The passage of the Tax Reform and Jobs Act (“TRJA”) in 2018 made entity selection an important part of tax planning. The TRJA made fundamental changes affecting individual and entity tax rates. Combined with corporate transactions for strategic reasons and business owners acquiring interests in other companies, we’re seeing businesses and owners using multiple entities.
And that’s where the elephant in the room gets into the act. The elephant being the complex set of IRS rules that must be considered regarding retirement benefits offered to employees. Consider the following:
During the mid-1980s, control group rules were incorporated into the Internal Revenue Code (the “Code”) to prevent employers from using multiple entities to escape coverage or nondiscrimination rules. In other words, business owners could not subdivide their businesses into separate entities to favor Highly Compensated Employees (“HCEs”).

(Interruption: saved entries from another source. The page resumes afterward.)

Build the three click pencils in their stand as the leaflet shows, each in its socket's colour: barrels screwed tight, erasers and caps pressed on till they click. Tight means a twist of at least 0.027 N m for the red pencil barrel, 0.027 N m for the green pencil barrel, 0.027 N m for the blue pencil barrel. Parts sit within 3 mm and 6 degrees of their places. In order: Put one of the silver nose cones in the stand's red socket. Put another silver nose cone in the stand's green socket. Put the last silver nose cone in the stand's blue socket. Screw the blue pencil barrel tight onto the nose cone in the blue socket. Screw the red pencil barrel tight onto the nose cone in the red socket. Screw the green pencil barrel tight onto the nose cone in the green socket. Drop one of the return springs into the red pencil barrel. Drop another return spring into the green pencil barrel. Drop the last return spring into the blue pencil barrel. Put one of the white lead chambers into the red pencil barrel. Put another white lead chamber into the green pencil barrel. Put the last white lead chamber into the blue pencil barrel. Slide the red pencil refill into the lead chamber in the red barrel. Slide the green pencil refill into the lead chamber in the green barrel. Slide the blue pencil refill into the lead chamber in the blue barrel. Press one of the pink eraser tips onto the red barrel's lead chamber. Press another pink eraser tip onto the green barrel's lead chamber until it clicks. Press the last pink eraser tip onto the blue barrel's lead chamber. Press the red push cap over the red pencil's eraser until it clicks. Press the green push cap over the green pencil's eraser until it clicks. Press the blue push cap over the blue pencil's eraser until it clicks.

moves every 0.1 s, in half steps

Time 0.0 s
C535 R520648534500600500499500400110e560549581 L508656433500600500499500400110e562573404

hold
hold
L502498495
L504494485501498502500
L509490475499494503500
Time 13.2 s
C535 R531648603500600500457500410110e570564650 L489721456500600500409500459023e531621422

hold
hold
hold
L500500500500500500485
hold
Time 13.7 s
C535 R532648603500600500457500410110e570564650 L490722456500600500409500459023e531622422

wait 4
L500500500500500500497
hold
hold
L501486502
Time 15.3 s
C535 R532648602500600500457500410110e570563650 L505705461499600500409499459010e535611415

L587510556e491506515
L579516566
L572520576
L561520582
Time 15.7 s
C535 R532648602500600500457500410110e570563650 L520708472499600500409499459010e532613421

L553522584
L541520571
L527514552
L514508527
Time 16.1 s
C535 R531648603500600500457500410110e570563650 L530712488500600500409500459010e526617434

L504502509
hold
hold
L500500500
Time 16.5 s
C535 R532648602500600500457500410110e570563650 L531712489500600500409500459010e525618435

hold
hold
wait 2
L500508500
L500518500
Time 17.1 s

Impact on Qualified Retirement Plans
In qualified retirement plan terms, this means that the control group rules determine whether all employees of commonly controlled corporations, trades or businesses must be treated as employees of a single corporation for the following purposes:
- General qualification under Code Section 401;
- Coverage under Code Section 410;
- Vesting under Code Section 411;
- Limits under Code Sections 401(a)(17), 401(a)(30), and 415;
- Top-heavy rules under Code Section 416.
The Starting Point
So what’s a control group? It can get very complicated very quickly. It could be either:
- Parent-Subsidiary Control Group, or
- Brother-Sister Control Group, or
- Combined Group
Or an “Affiliated Service Group”.
Here are some questions with which to begin:
- Does the plan sponsor have ownership in any other entity?
- If the plan sponsor is privately owned, do the shareholders, or partners, or LLC members have ownership in any other entity?
- Does a spouse, children, or other relatives have ownership in any other entity?
- What types of stock are owned, e.g., treasury stock, nonvoting preferred stock, restricted stock held by an employee, etc.?
- Are any of the entities providing services for any other entity?
Failure to follow the control group and affiliated service group rules can result in significant compliance issues with the Internal Revenue Service (“IRS”) and the Department of Labor (“DOL”). The good news is that both the IRS and DOL have correction programs.
Here are some important takeaways when common ownership in business entities are involved:
- All members of a control group could be jointly and severally liable for liabilities under a defined benefit pension plan.
- Control group considerations can be an important consideration in a corporate transaction.
- Even though certain entities may be disregarded for tax and financial reporting purposes does not mean it can be disregarded for control group purposes.
- The control group rules must be considered for welfare benefit plans and non-qualified deferred compensation plans.
And here is the most important takeaway of all:
It doesn’t take very long to realize that a through and detailed understanding of the facts is necessary to make a determination if a control group or affiliated service group exists and what impact there is on retirement and other benefit plans; and that determination should be made by an experienced professional.